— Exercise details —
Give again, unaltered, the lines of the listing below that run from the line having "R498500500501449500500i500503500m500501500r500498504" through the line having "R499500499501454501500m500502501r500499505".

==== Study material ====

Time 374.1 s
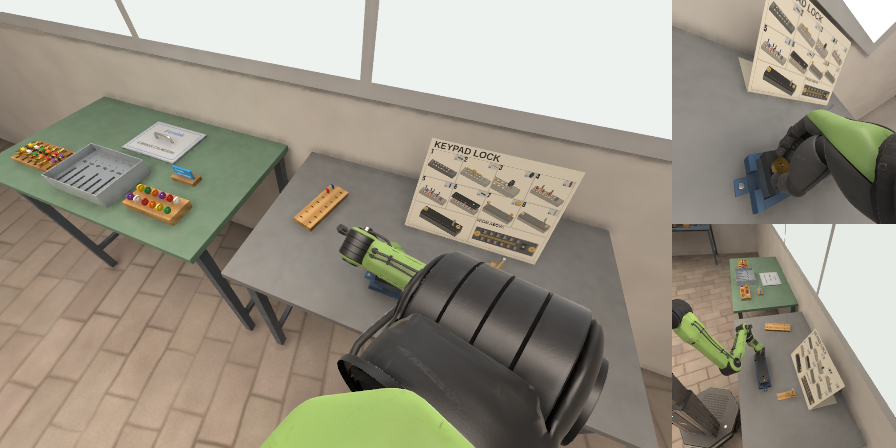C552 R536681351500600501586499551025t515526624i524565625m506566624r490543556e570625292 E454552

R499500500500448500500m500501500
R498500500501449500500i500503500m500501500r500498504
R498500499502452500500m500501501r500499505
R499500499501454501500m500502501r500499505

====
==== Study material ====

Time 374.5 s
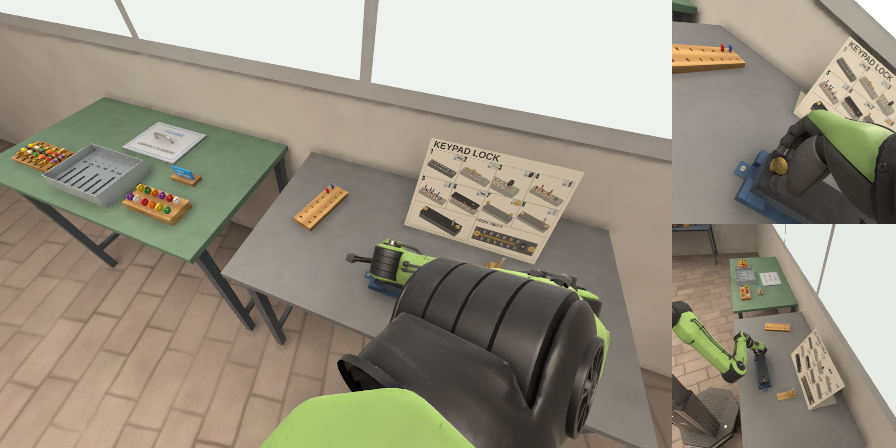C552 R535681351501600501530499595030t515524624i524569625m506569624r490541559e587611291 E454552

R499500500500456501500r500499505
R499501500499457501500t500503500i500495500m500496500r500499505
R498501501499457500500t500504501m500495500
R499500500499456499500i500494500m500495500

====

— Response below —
R498500500501449500500i500503500m500501500r500498504
R498500499502452500500m500501501r500499505
R499500499501454501500m500502501r500499505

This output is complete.